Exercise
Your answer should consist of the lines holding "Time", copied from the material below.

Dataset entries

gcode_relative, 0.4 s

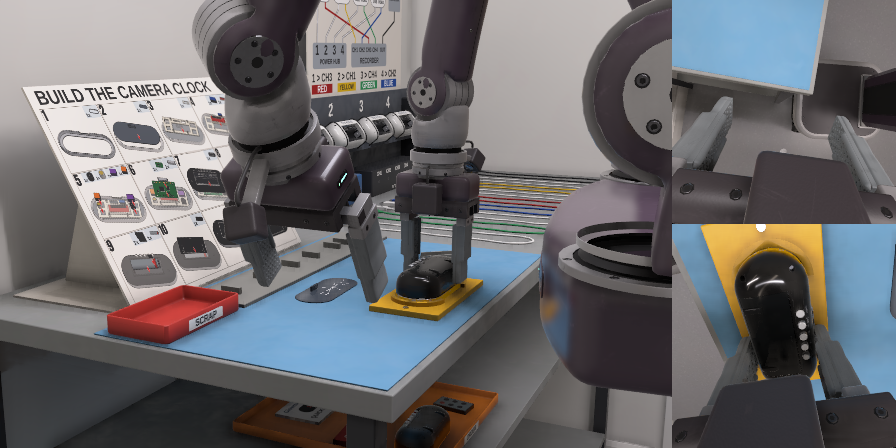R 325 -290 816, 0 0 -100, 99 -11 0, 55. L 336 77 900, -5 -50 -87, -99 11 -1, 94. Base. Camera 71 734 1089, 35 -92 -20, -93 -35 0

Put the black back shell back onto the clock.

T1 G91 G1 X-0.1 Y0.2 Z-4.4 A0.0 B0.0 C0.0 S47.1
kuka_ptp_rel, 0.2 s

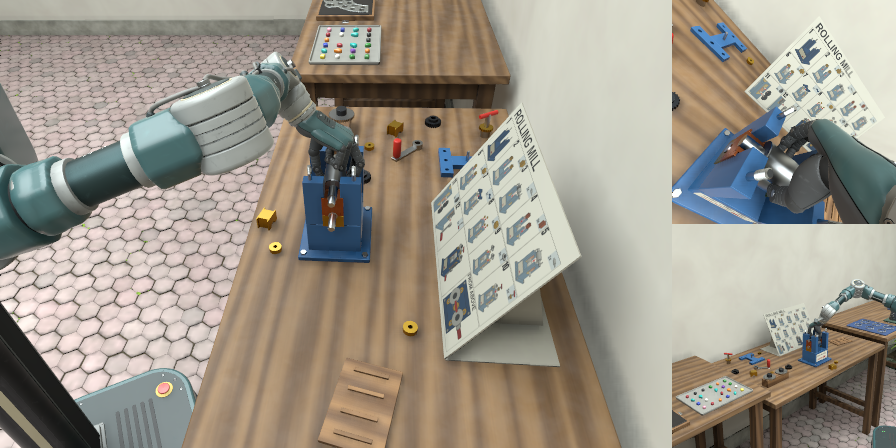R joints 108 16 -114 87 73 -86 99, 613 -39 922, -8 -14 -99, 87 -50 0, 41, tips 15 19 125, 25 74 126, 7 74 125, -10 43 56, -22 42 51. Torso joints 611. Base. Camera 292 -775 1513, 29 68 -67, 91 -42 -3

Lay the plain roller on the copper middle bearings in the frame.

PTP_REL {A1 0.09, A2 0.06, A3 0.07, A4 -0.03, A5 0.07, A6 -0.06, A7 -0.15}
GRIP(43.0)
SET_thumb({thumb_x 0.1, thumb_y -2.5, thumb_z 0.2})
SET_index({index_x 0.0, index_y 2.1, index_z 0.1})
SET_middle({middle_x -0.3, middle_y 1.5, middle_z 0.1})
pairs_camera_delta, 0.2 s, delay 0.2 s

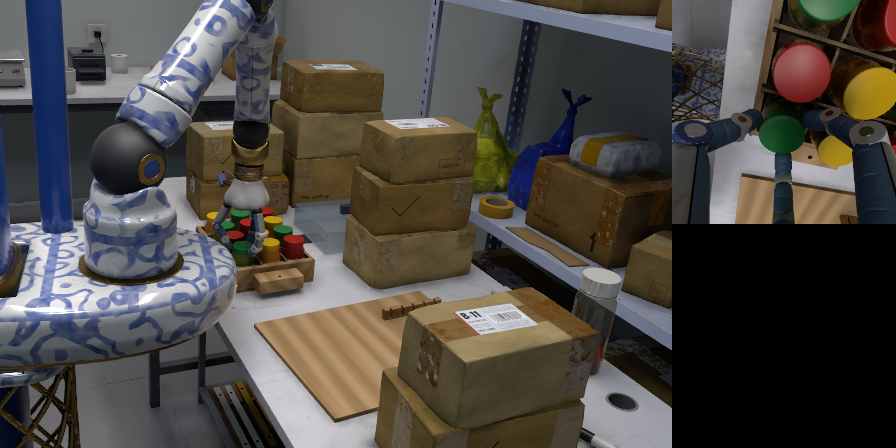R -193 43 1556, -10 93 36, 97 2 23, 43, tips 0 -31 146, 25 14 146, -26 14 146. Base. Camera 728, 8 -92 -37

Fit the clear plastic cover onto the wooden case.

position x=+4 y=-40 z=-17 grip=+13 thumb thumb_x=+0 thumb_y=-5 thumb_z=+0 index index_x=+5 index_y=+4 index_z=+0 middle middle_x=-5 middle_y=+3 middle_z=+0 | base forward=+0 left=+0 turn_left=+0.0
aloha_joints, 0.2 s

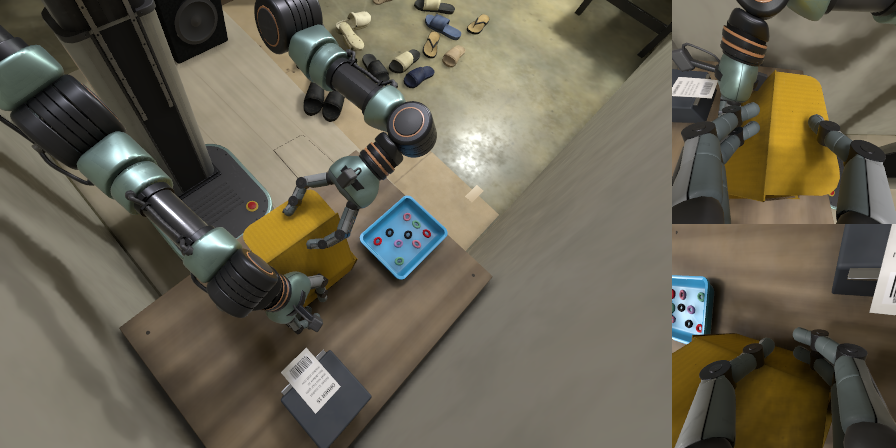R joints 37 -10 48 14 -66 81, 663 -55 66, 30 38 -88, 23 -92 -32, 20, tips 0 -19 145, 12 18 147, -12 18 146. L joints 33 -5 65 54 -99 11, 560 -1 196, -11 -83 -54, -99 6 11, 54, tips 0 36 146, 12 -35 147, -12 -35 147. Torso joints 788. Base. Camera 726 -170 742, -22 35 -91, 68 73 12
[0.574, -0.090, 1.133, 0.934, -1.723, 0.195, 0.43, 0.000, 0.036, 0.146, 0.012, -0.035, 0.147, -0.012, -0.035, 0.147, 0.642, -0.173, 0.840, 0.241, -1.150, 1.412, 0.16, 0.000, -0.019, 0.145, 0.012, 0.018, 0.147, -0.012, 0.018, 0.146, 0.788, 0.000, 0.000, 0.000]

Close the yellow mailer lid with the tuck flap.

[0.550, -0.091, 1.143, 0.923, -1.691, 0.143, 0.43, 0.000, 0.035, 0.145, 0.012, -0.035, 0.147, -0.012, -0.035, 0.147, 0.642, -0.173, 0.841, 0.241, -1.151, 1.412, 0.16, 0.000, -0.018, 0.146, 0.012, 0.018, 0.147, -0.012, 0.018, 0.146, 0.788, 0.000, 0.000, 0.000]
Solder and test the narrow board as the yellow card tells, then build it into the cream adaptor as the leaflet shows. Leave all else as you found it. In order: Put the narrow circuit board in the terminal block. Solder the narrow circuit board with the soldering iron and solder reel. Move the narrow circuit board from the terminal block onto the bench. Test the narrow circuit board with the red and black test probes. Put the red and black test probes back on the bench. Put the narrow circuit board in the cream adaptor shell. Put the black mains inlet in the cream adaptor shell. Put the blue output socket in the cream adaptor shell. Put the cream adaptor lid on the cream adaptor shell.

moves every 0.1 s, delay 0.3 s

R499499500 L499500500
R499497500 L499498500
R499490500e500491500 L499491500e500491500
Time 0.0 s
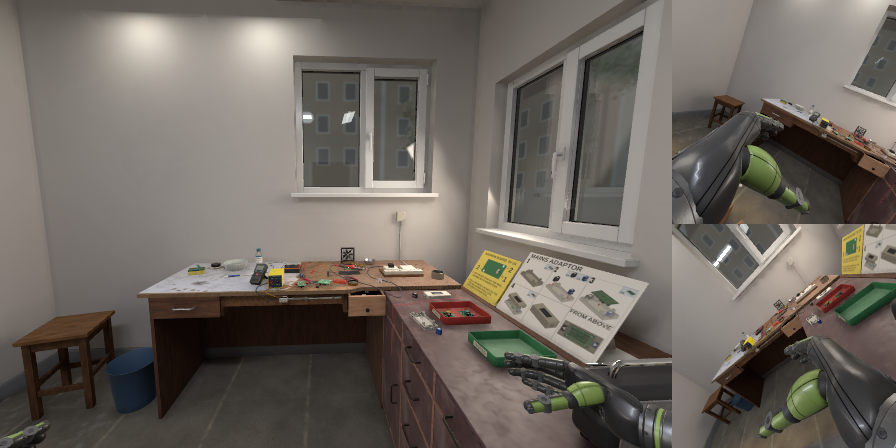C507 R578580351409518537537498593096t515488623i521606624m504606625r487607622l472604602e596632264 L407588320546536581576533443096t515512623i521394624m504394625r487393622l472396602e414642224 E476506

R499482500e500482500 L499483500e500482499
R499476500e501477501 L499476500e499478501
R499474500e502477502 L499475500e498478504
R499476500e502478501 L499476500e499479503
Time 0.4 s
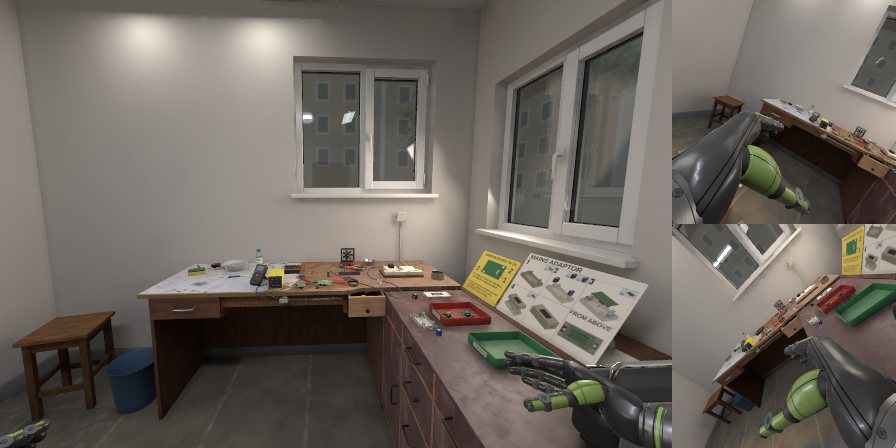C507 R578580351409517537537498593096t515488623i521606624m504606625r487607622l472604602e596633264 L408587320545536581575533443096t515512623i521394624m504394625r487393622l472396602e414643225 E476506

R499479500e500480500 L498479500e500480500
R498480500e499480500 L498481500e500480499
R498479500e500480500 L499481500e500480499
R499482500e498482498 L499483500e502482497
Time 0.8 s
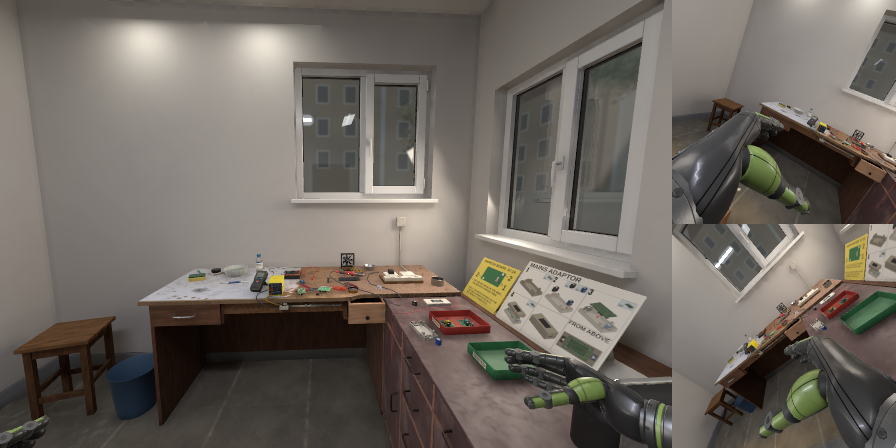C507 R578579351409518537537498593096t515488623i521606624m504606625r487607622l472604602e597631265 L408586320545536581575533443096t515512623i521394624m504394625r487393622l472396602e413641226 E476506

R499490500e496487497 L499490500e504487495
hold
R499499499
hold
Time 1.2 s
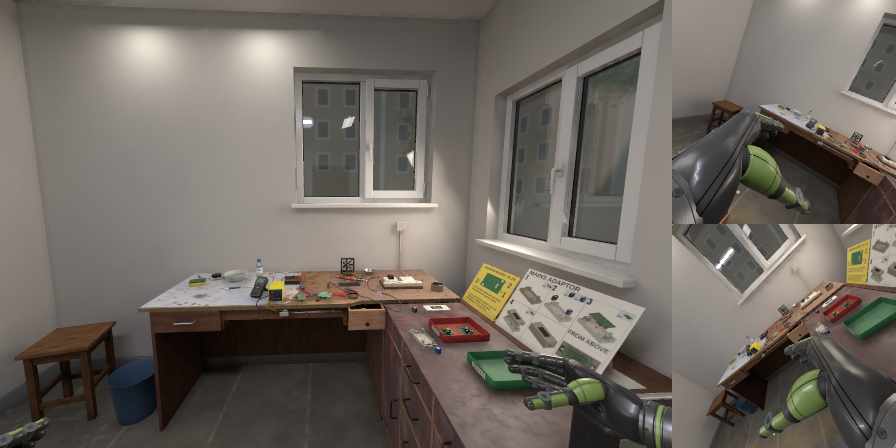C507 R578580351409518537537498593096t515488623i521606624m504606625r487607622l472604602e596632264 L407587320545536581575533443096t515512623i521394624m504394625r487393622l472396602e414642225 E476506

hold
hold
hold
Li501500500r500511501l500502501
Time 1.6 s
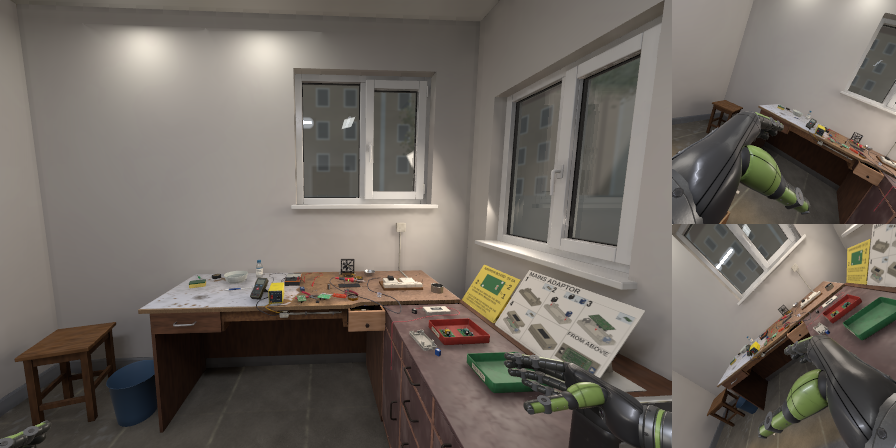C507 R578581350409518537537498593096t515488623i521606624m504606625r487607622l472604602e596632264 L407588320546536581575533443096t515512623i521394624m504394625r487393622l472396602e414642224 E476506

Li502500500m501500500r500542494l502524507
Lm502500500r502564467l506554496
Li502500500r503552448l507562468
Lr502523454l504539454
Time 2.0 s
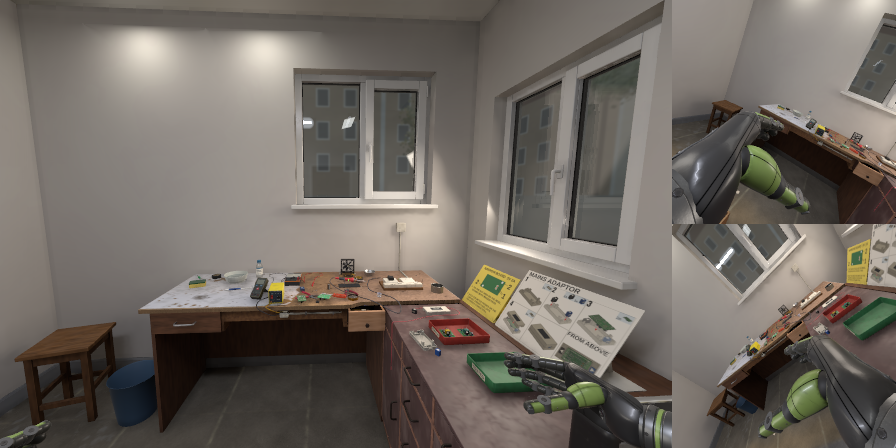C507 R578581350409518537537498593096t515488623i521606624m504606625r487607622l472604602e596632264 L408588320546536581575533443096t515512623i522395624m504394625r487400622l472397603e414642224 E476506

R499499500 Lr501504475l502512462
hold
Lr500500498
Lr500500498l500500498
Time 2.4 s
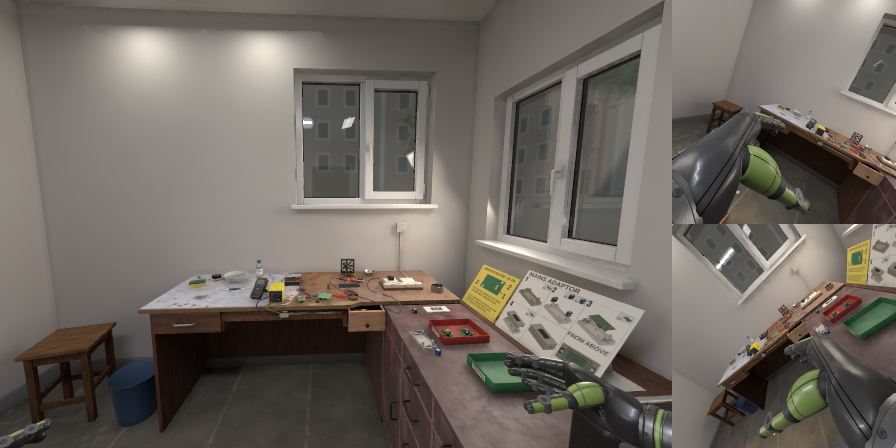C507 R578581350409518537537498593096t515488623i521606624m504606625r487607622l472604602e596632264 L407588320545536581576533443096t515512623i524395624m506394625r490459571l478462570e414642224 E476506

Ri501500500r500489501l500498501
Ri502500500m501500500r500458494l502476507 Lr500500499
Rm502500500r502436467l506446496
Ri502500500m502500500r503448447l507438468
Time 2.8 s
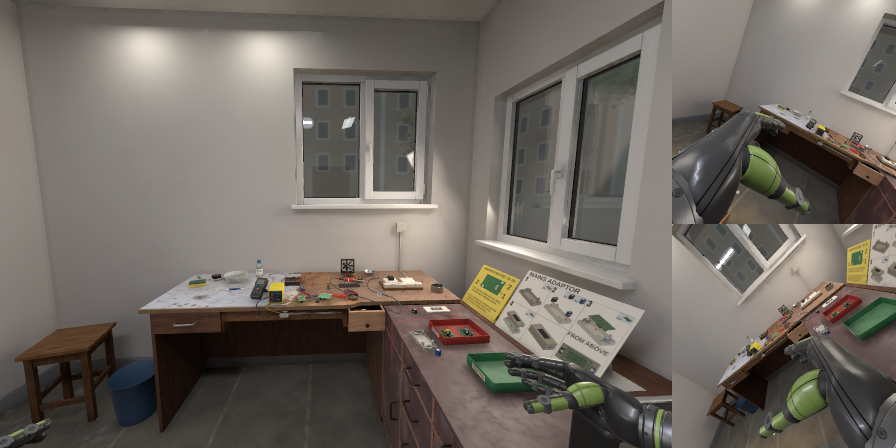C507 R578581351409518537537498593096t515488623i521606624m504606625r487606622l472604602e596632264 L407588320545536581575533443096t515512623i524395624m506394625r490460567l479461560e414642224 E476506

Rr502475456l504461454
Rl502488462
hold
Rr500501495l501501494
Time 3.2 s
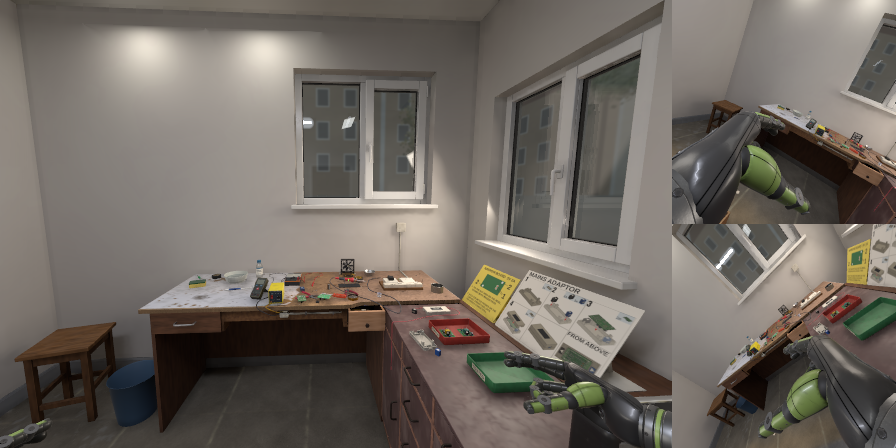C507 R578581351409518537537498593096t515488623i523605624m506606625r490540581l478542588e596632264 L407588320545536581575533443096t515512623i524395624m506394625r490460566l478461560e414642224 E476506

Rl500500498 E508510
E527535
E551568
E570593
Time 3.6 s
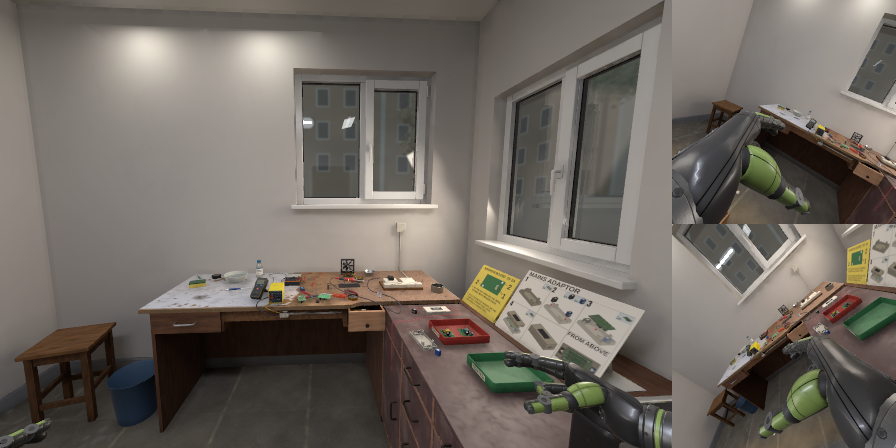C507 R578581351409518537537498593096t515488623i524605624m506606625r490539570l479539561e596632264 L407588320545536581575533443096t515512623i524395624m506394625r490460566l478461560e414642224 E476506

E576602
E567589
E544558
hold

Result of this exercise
Time 0.0 s
Time 0.4 s
Time 0.8 s
Time 1.2 s
Time 1.6 s
Time 2.0 s
Time 2.4 s
Time 2.8 s
Time 3.2 s
Time 3.6 s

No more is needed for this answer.